As a secondary school maths teacher I continually see staff banging their heads against a brick wall with particular subject content year in year out. I hear comments like ‘our kids are rubbish at this topic’, and ‘I hate teaching (insert boring, bland, dry subject matter)’. Is it the topic? Or are the conventional approaches we were taught and are hence delivering failing to provide the necessary understanding to the masses?
With this at the forefront of my mind, I started to reflect on a training course I took a couple of years earlier, based on the Singapore bar model (essentially a consistent pictorial layout of maths). If I am being honest, it is a course I went on, enjoyed somewhat, dwelled on, thought it too onerous a task to implement, ignored, shelved and forgot. My thought process went along the well-trodden path of ‘This will mean I will have to rewrite all of my collated resources. Anyway, my methods work too!’

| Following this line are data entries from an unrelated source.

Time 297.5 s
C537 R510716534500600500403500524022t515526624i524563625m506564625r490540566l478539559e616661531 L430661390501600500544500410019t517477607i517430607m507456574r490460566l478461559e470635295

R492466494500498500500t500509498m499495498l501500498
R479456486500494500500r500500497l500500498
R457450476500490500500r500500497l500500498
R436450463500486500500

But this is where I was deceiving myself. Yes, my methods work for some, but every year I can predict which topics students will struggle with, what the misconceptions will be. I watch them fall at these hurdles, time and time again.
With the constant changing seas of the teaching world, fad initiatives, and continual reinvention of the wheel, I was very aware that a departmental directive to change approaches could be met with reluctance and cynicism among the old guard. For this reason I chose only one topic, ratio, and embarked on an experiment with two of my classes. Why ratio? Mistakes are so predictable, all questions are completed in exactly the same manner ‘add, divide, times’, despite the multitude of different circumstances and questions.
The Singapore bar model
Like all good ideas, it seems so simple. The Singapore bar model breaks down the numerical content into a pictorial representation. When I taught it for the first time in a lesson I couldn’t believe that I could have been so blinded by my own stubbornness not to try this before. Just look at this example yourself (trying your best to ignore any preconceived ideas about the infallibility and correctness of the way you were taught … and your ego).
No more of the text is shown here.